Figure 1.. Tumor immune microenvironment of pediatric solid tumors

(A) Global pattern of enrichment of various immune signatures across cancer types. Tumor types with a sample size of >5 are shown. The heatmap corresponds to the percentage of tumors with a positive enrichment score for the immune cell subtype by ssGSEA. (B) Distribution of immune signature enrichment scores across cancer types included in this study (colored) as compared to adult tumor samples in the TCGA project (gray). (C and D) Kaplan-Meier (KM) plots of overall survival demonstrate that patients with tumors of high immune score (C) or high CD8⁺ T cell score (D) are significantly associated with a favorable prognosis in the osteosarcoma cohort where outcome data are available.

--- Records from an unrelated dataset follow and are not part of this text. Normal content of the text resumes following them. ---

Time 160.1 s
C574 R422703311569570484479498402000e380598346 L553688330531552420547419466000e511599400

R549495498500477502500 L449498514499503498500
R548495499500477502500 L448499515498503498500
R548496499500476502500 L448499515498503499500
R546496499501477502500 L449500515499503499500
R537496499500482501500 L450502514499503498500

Figure 2.. Immune checkpoint expression in pediatric solid tumors

(A) Expression of selected immune checkpoint genes across tumor types. Dots represent the median expression for each cancer type. (B) Correlation of immunomodulatory gene expression and CD8⁺ T cell infiltrate. Fill indicates significant association (Spearman rank correlation >0.3; adjusted p < 0.05) within that cancer type. Highlighted genes in the blue font represent targets of antibody therapies approved by FDA or currently in clinical trial. (C) Protein expression of an immune gene panel on an independent neuroblastoma tissue array (Wei et al., 2018) using a multiplex protein detection assay reveal consistent findings of differential expression of immune cell markers between MYCN-amplified (MYCN.A) and MYCN-not amplified (MYCN.NA) tumors. The scale bar represents Z-scored standardized protein-expression level.

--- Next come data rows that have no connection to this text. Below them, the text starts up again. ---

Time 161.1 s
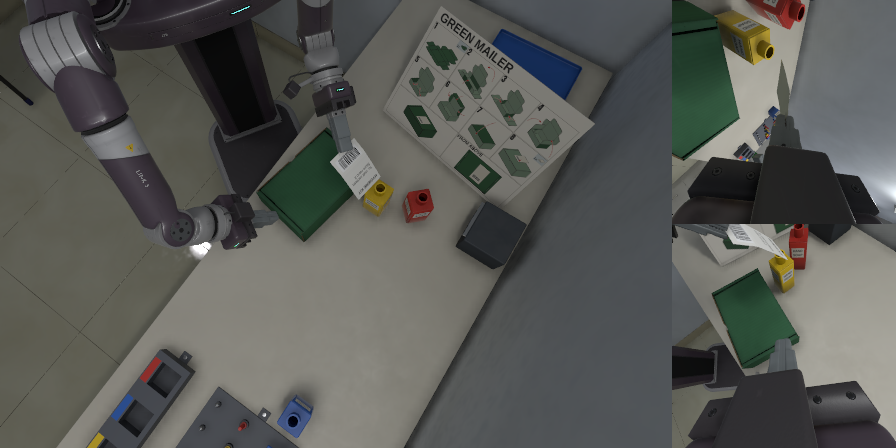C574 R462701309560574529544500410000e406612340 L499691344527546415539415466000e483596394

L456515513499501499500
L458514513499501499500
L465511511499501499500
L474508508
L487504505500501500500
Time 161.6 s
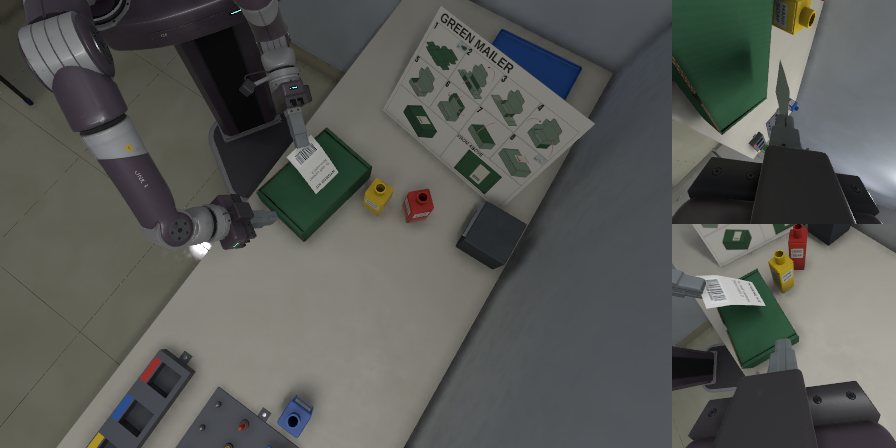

Figure 3.. Intra-tumoral T cell receptor β (TCR-β) repertoire identified using RNA-seq data in pediatric solid tumors

(A) Number of unique complementary-determining region 3 (CDR3) detected in each tumor. Red bars represent median for each cancer type. (B) Kaplan-Meier analysis of available outcome data in the osteosarcoma cohort demonstrates that patients with a high TCR-β count are significantly associated with favorable outcome (p < 0.01). (C) In order to investigate T cell clone expansion in individual tumors, TCR-β clones are ranked by their abundance on the x axis and the normalized clone count is plotted on the y axis. Each line represents all TCR-β clones detected in a single tumor and clearly shows evidence of high clonal expansion of some TCRs. (D) Clonal expansion of TCR-βs. Each dot represents a TCR-β clone in a tumor sample. The highlighted region depicts expanded TCR-β clones as evidenced by high normalized clone count (>99^th percentile) and high relative contribution to the total intra-tumoral TCR-β count (>1%). The accompanying table details the percentage of tumors with ≥1 clonally expanded TCR-β. *Total tumor/patient count and calculated percentages include all patients in the study cohort.

Figure 4.. Tumor-specific gene expression

(A–C) Tumor-specific gene expression including (A) cell-surface proteins, (B) transcription factors, and (C) tumor germline antigens. Fill indicates that the gene is overexpressed in the corresponding cancer type relative to normal tissues and has minimal expression in vital organs. (D) mRNA expression of top genes for each category in each cancer type, vital organs, testes, ovary, and other normal tissues. Dots represent the median expression for each cancer type. (E) Representative PRAME immunohistochemistry in Ewing sarcoma and osteosarcoma demonstrates a robust expression of PRAME protein in tumor cells. H&E, hematoxylin and eosin stain.

Figure 5.. Specific anti-tumor activity of engineered T cells targeting a PRAME MHC class 1 peptide

(A) Structure of engineered PRAME TCR and schema for testing the specificity and efficacy of murPRAME-TCR T cells. (B) In vitro co-culture of T cells with reporter cell lines at different effector:tumor (E:T) ratios. Luminescence was measured after 24 h of co-culture and reported as mean ± SEM (n = 3); **p < 0.01, ***p < 0.001. (C) Schema for treating metastatic EWS xenograft model with murPRAME-TCR T cells. (D) Bioluminescence images of TC32-Luc:PRAME cells after IV injection and treatment with vehicle or T cells. (E) Quantification of bioluminescence imagining reported as mean ± SEM (n = 8 per group). p values of UTD versus murPRAME-TCR mice displayed as *p < 0.05, **p < 0.01. (F) Kaplan-Meier analysis of mouse survival using log-rank test (n = 8 per group).